Spring 2015

30th Jan: Thilo Gross

Room: SM3 (Mathematics)
Criticality as an ingredient for Information Processing (not just in the Brain)

Consider a computer. At its core we find a microprocessor that is essentially a complex circuit of semiconductor elements. If I took some hundred billion of these element and linked them up randomly, would I get a usable computer? The answer is no. What if I took an equal number of neural cells and wired them up randomly, would I get a functional brain? Again, the answer is no.However, comparing the two systems it is striking that for the neural cells it is much less important that I get the connectivity, right.
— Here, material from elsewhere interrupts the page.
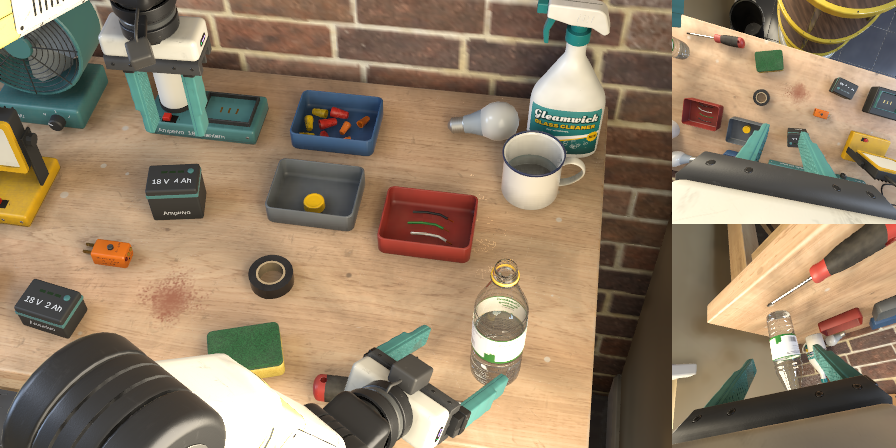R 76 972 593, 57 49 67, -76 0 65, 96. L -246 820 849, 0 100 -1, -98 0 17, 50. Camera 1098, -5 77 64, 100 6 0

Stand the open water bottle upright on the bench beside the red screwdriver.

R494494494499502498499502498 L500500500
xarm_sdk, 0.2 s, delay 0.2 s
To build a functional microprocessor, every element needs to be connected with with a precisely prescribed set of other elements. One wrong connection can ruin everything. By contrast, even the random-neuron-network can already show brain-like dynamics and our own brains remain functional while undergoing changes to their connectivity in the course of development and aging. So unlike the computer, the brain does not rely on some carefully designed and hard-wired microscopic connectivity. Instead it is, within reason, able to do its job regardless of the underlying configuration. One can therefore ask, what is the common property of these configurations that allow information processing to take place?
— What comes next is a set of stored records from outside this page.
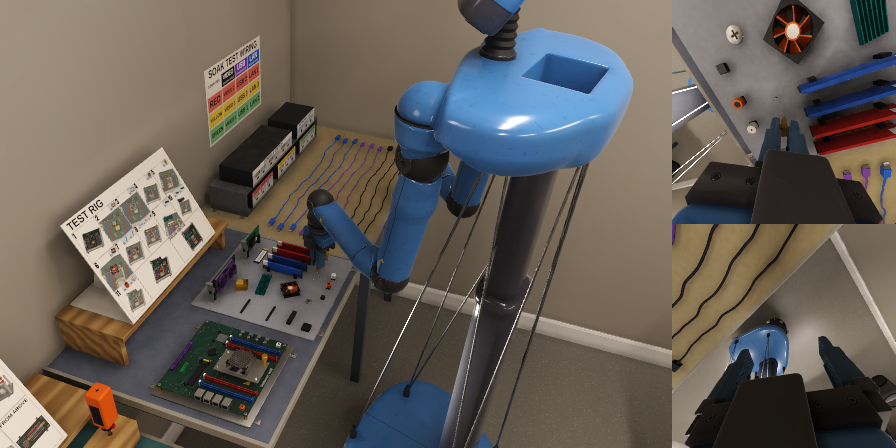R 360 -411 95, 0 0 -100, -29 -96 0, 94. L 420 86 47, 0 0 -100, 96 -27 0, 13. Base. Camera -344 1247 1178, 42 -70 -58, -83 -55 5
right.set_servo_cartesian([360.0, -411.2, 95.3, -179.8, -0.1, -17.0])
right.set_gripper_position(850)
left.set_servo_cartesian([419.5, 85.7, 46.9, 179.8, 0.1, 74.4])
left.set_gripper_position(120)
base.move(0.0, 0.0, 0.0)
In this talk I focus on criticality, a concept from physics, that is a necessary ingredient for all information processing. I will show that the hallmarks of criticality are found not only in neural recordings, but also in other systems such as insect swarms and fish schools that need to process information collectively. From the perspective of neuroscience recognizing the necessity for criticality may lead to a new way of looking at data and to new diagnostic tools.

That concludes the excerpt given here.